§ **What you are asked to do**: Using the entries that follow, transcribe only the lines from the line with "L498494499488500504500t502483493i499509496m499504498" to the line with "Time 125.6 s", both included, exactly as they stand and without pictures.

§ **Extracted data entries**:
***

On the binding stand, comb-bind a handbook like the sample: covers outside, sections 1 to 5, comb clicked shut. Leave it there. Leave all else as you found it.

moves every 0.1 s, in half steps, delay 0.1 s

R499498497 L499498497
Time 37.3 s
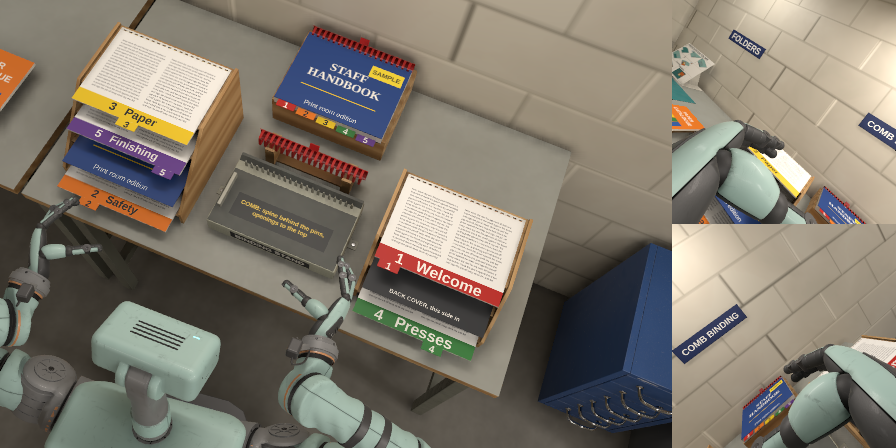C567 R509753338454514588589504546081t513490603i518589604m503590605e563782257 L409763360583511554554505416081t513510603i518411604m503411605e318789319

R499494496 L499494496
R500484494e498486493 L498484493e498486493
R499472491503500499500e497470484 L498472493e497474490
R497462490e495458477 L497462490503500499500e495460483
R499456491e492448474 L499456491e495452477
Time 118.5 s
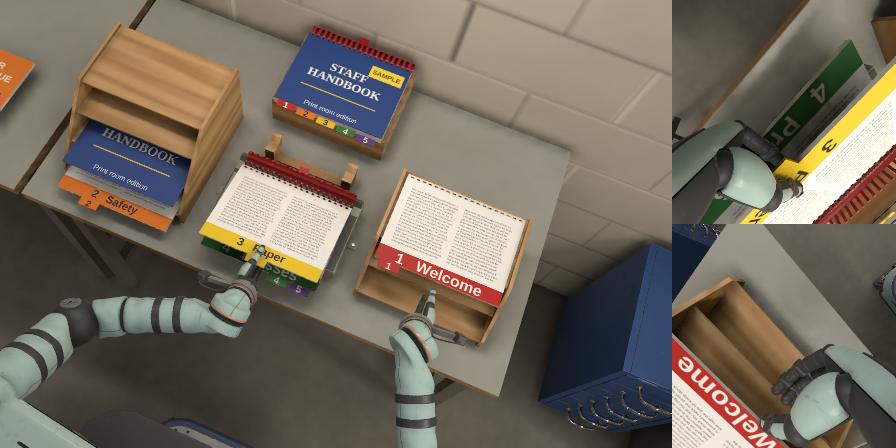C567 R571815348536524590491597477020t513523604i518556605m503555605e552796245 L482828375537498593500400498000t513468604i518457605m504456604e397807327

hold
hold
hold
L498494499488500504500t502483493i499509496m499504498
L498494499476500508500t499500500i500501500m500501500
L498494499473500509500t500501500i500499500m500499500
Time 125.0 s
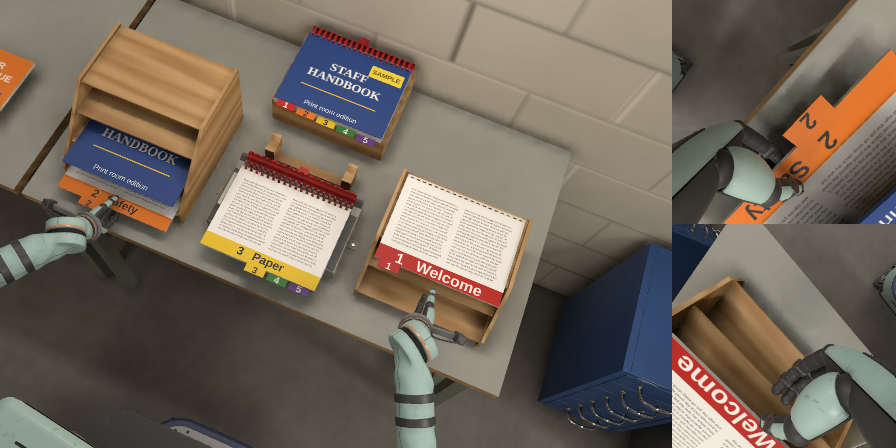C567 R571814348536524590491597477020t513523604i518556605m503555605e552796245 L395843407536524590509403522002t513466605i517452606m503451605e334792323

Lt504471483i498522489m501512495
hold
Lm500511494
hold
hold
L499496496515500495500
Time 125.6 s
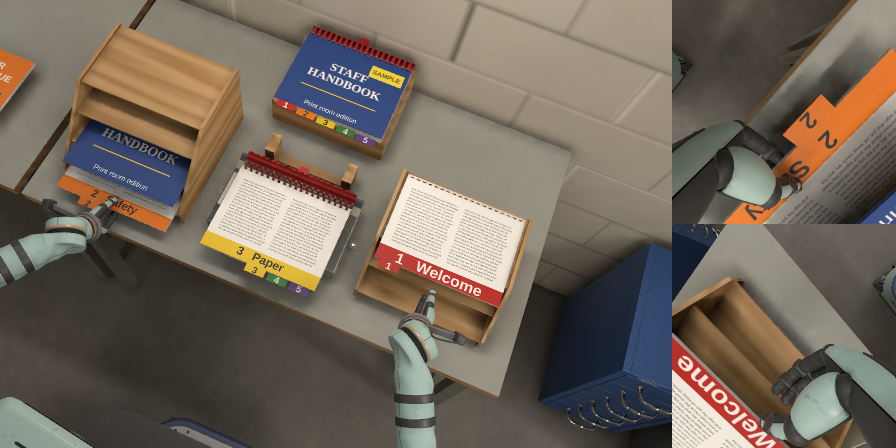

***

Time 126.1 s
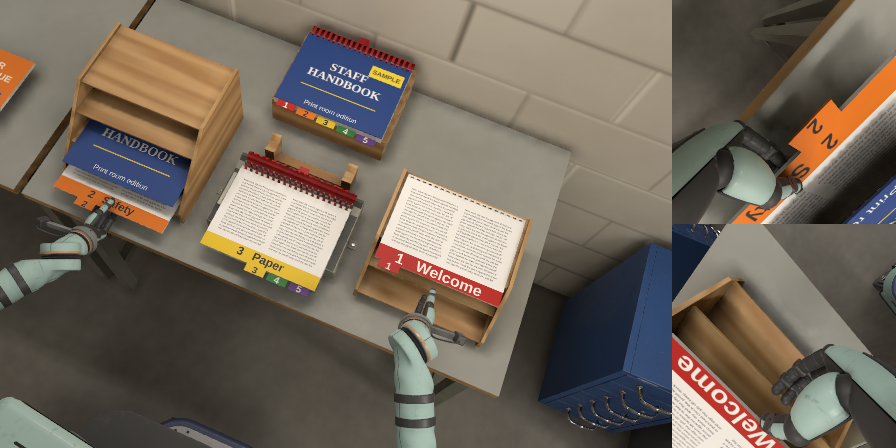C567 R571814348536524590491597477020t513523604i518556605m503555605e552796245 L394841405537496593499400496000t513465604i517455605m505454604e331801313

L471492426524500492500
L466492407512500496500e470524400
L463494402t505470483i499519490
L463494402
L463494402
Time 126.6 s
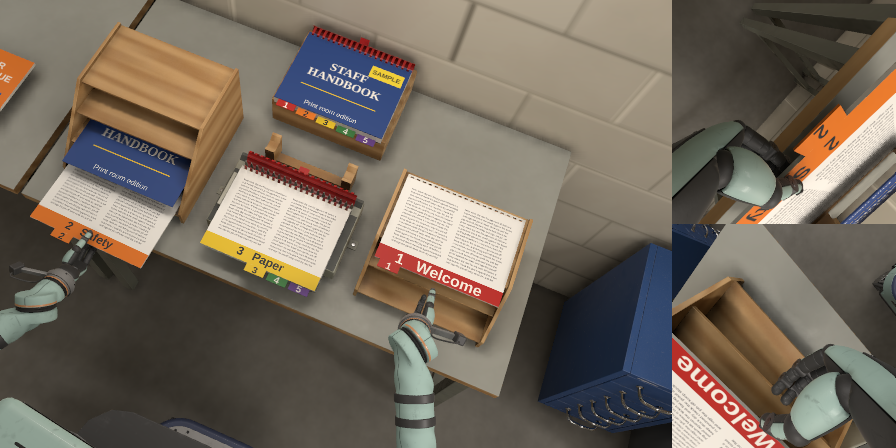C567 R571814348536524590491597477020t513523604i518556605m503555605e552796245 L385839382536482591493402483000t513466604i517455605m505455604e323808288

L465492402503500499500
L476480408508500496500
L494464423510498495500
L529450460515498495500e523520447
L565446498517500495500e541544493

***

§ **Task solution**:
L498494499488500504500t502483493i499509496m499504498
L498494499476500508500t499500500i500501500m500501500
L498494499473500509500t500501500i500499500m500499500
Time 125.0 s
C567 R571814348536524590491597477020t513523604i518556605m503555605e552796245 L395843407536524590509403522002t513466605i517452606m503451605e334792323

Lt504471483i498522489m501512495
hold
Lm500511494
hold
hold
L499496496515500495500
Time 125.6 s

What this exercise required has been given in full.